Гатчина есть создание Ринальди и в отдельных частях других мастеров, находившихся более или менее в аккорде с основной нотой архитектора, являвшегося предвестником поворота к романтизму.

Необыкновенное совершенство дворцов Павловской эпохи может быть объяснено еще тем, что громадный, зрелый художественный вкус «старого режима» Франции получил страшный удар во время французской революции, все европейские троны покачнулись, строительство приостановилось, художники растерялись. Оплотом реакции являлась как раз Российская империя. Старая Екатерина и Павел Петрович были последним убежищем для всякой эмиграции, и это облегчало возможность сосредоточить вокруг Санкт–Петербурга такие исключительные силы. Но Гатчина, конечно, носит и печать тени Павла. В одной из самых первых больших зал имеется странный портрет его, который на долгое время был убран на какой–то чердак и только теперь занял видное место. Как на другом портрете (в Павловске), Павел стоит в роскошном костюме гроссмейстера Мальтийского ордена с огромным мальтийским крестом на бархатной груди, в великолепнейшей мантии и с большой короной на своей калмыцкой голове. Но, в отличие от других ^торжественных портретов этого типа, здесь наличие сумасшедшего экстаза выражено со странной откровенностью. Корона лихо надета почти набекрень, какой–то судорожный ветер развевает края мантии, руки вцепились в предметы, глаза блуждают, на лице выражение болезненно–надменное — мания величия.
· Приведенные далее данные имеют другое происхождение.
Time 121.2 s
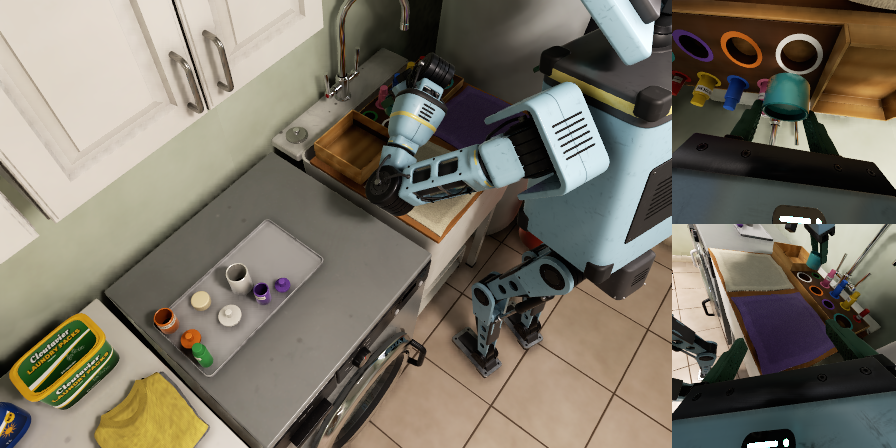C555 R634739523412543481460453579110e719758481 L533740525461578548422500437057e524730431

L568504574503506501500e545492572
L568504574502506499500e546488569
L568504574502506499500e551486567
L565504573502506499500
А в спальнях Павла бросаются в глаза предосторожности испуганного деспота, лисьи лазейки в разные стороны, чувствуется тревожный сон, ночные кошмары бивуачной жизни среди всего этого утонченного великолепия.
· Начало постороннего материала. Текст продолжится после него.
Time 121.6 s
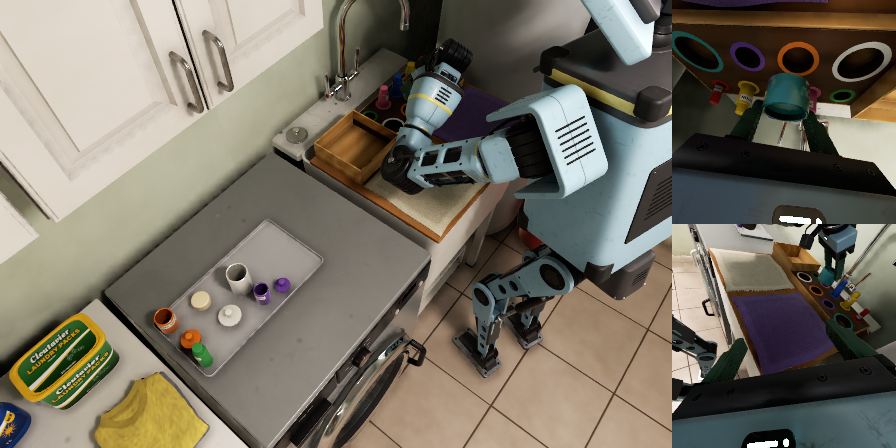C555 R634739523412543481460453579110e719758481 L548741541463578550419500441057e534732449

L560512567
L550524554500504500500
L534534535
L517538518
Во всяком случае, гатчинское жилище Павла является одновременно и собранием прекрасных художественных предметов и историческим местом, овеянным духом острой, почти жуткой трагикомедии, какой отразилась здесь, на севере Европы, коренная ломка целого старого общества, происходившая западнее.
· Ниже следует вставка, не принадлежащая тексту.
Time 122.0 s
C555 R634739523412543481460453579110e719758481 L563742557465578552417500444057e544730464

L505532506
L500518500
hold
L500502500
Но в Гатчине есть еще другое. Там есть еще часть, в которой жил Александр III. Им была занята какая–то большая неуклюжая зала, заставленная всевозможным хламом. Тут и громадный магнит, который держит якорь, и горка, с которой катались дети, и гривуазный французский мрамор, и чучело медведя, и бесконечное количество рогов, и черт знает чего там еще нет! Какой–то сумбурный склад, превращающий залу, скорее, в амбар с дешевыми диковинками, чем в центр дворцовой жизни. А потом вы входите по неудобным лестницам в самое логово царственного медведя. Комнаты, которые занял Александр III, маленькие, с душными потолками; казалось бы, огромная фигура деспота должна была чувствовать себя совсем неуютно в этих клетушках. Но ничего подобного! Видимо, он на манер собственного своего православного купечества любил жару, духоту и тесноту. Вся обстановка до невозможности безвкусна, случайна, где попало купленная мебель, множество фотографий, предвещающих уже тот фотографический потоп, который зальет мельцеровские комнаты его сына. Какой–то нелепый чурбан царь–медведь сам притащил сюда и приставил к нему какое–то нелепое железное сооружение для какой–то фантастической нелепой работы. Царю ведь надо было работать, чтобы не слишком толстеть, но работа должна была быть нарочито бесполезной, чтобы не напоминать труда рабочего человека. Тут же показывают огромную грязноватую софу, на которую Александр III заваливался спать, когда бывал пьян и не хотел тревожить свою дражайшую датчанку. Курьезнее всего, конечно, спальня Александра III. Из всех комнат самую низкую и самую душную р'-'брал он для своей опочивальни. Он буквально как клоп забился в какую–то щель, свод потолка свисает над самыми подушками. Самодержец страны, величайшей в мире по пространству, загнан был собственным страхом и тупостью в этот угол и во всем великолепном Гатчинском дворце опять–таки выбрал себе этот чердак, напоминающий подвал. А царь Александр III безумно любил свое «милое Гатчино». Своим заграничным друзьям он писал: «Опять вынужден был покинуть милое Гатчино. В Зимнем давали праздник, было до 600 человек гостей. Ты понимаешь, какая это гадость». Эта фраза бросает известный свет на все перерождение не только обстановки, но и нравов последних Романовых. Ведь на половине Марии Федоровны тоже есть какое–то ущелье из безвкусных мягких подушек, которое носило название «клоповника». И дети Александра III тоже упоминают в своих письмах: «долго сидели в клоповнике, чудно провели время».